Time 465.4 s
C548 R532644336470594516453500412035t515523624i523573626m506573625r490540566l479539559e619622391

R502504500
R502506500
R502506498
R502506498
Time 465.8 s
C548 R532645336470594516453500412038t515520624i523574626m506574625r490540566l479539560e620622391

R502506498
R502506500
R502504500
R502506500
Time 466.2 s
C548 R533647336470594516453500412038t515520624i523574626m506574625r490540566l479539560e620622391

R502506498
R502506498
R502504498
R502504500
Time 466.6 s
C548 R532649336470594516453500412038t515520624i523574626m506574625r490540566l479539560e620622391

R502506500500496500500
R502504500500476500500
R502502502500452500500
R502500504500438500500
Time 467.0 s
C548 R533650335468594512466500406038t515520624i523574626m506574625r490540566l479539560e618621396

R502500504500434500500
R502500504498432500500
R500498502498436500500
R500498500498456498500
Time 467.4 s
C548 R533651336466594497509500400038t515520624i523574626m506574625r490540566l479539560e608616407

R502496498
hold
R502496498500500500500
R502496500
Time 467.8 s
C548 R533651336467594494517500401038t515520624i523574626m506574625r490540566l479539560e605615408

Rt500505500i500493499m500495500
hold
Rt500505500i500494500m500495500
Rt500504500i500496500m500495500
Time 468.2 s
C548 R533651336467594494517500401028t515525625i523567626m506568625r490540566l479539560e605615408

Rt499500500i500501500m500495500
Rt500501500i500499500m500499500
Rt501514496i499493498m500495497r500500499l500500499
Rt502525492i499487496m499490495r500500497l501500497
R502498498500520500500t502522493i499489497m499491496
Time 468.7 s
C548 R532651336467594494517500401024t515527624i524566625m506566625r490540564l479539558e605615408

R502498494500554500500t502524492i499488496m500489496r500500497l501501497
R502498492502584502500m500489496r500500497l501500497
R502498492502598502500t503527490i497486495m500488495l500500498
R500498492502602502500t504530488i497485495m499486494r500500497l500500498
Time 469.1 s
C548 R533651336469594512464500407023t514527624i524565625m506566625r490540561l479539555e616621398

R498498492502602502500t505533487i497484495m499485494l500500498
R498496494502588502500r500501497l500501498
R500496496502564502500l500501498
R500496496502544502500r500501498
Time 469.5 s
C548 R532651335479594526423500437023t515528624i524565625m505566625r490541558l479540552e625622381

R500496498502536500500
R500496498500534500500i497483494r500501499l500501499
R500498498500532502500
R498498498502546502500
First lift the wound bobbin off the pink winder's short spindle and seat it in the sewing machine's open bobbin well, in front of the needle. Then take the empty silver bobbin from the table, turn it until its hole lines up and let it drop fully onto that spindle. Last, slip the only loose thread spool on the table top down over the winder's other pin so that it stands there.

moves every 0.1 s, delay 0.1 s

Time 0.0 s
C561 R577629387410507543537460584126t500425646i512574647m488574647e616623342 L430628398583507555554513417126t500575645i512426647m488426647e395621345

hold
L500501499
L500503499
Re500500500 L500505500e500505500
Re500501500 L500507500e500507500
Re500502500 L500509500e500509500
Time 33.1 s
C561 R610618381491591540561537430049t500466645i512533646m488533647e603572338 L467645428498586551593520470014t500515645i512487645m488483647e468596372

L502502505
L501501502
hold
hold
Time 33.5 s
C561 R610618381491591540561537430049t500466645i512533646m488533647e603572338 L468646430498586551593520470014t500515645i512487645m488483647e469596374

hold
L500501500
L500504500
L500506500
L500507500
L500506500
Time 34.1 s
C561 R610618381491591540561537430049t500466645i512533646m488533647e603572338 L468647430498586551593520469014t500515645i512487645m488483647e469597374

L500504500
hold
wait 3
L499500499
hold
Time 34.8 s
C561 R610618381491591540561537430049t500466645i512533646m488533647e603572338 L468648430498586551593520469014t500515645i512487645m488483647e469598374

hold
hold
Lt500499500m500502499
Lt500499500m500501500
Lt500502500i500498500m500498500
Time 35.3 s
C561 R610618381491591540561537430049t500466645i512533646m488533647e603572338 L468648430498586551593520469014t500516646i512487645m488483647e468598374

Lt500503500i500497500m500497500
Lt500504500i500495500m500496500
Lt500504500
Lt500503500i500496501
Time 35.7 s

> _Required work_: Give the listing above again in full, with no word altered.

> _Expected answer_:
Time 465.4 s
C548 R532644336470594516453500412035t515523624i523573626m506573625r490540566l479539559e619622391

R502504500
R502506500
R502506498
R502506498
Time 465.8 s
C548 R532645336470594516453500412038t515520624i523574626m506574625r490540566l479539560e620622391

R502506498
R502506500
R502504500
R502506500
Time 466.2 s
C548 R533647336470594516453500412038t515520624i523574626m506574625r490540566l479539560e620622391

R502506498
R502506498
R502504498
R502504500
Time 466.6 s
C548 R532649336470594516453500412038t515520624i523574626m506574625r490540566l479539560e620622391

R502506500500496500500
R502504500500476500500
R502502502500452500500
R502500504500438500500
Time 467.0 s
C548 R533650335468594512466500406038t515520624i523574626m506574625r490540566l479539560e618621396

R502500504500434500500
R502500504498432500500
R500498502498436500500
R500498500498456498500
Time 467.4 s
C548 R533651336466594497509500400038t515520624i523574626m506574625r490540566l479539560e608616407

R502496498
hold
R502496498500500500500
R502496500
Time 467.8 s
C548 R533651336467594494517500401038t515520624i523574626m506574625r490540566l479539560e605615408

Rt500505500i500493499m500495500
hold
Rt500505500i500494500m500495500
Rt500504500i500496500m500495500
Time 468.2 s
C548 R533651336467594494517500401028t515525625i523567626m506568625r490540566l479539560e605615408

Rt499500500i500501500m500495500
Rt500501500i500499500m500499500
Rt501514496i499493498m500495497r500500499l500500499
Rt502525492i499487496m499490495r500500497l501500497
R502498498500520500500t502522493i499489497m499491496
Time 468.7 s
C548 R532651336467594494517500401024t515527624i524566625m506566625r490540564l479539558e605615408

R502498494500554500500t502524492i499488496m500489496r500500497l501501497
R502498492502584502500m500489496r500500497l501500497
R502498492502598502500t503527490i497486495m500488495l500500498
R500498492502602502500t504530488i497485495m499486494r500500497l500500498
Time 469.1 s
C548 R533651336469594512464500407023t514527624i524565625m506566625r490540561l479539555e616621398

R498498492502602502500t505533487i497484495m499485494l500500498
R498496494502588502500r500501497l500501498
R500496496502564502500l500501498
R500496496502544502500r500501498
Time 469.5 s
C548 R532651335479594526423500437023t515528624i524565625m505566625r490541558l479540552e625622381

R500496498502536500500
R500496498500534500500i497483494r500501499l500501499
R500498498500532502500
R498498498502546502500
First lift the wound bobbin off the pink winder's short spindle and seat it in the sewing machine's open bobbin well, in front of the needle. Then take the empty silver bobbin from the table, turn it until its hole lines up and let it drop fully onto that spindle. Last, slip the only loose thread spool on the table top down over the winder's other pin so that it stands there.

moves every 0.1 s, delay 0.1 s

Time 0.0 s
C561 R577629387410507543537460584126t500425646i512574647m488574647e616623342 L430628398583507555554513417126t500575645i512426647m488426647e395621345

hold
L500501499
L500503499
Re500500500 L500505500e500505500
Re500501500 L500507500e500507500
Re500502500 L500509500e500509500
Time 33.1 s
C561 R610618381491591540561537430049t500466645i512533646m488533647e603572338 L467645428498586551593520470014t500515645i512487645m488483647e468596372

L502502505
L501501502
hold
hold
Time 33.5 s
C561 R610618381491591540561537430049t500466645i512533646m488533647e603572338 L468646430498586551593520470014t500515645i512487645m488483647e469596374

hold
L500501500
L500504500
L500506500
L500507500
L500506500
Time 34.1 s
C561 R610618381491591540561537430049t500466645i512533646m488533647e603572338 L468647430498586551593520469014t500515645i512487645m488483647e469597374

L500504500
hold
wait 3
L499500499
hold
Time 34.8 s
C561 R610618381491591540561537430049t500466645i512533646m488533647e603572338 L468648430498586551593520469014t500515645i512487645m488483647e469598374

hold
hold
Lt500499500m500502499
Lt500499500m500501500
Lt500502500i500498500m500498500
Time 35.3 s
C561 R610618381491591540561537430049t500466645i512533646m488533647e603572338 L468648430498586551593520469014t500516646i512487645m488483647e468598374

Lt500503500i500497500m500497500
Lt500504500i500495500m500496500
Lt500504500
Lt500503500i500496501
Time 35.7 s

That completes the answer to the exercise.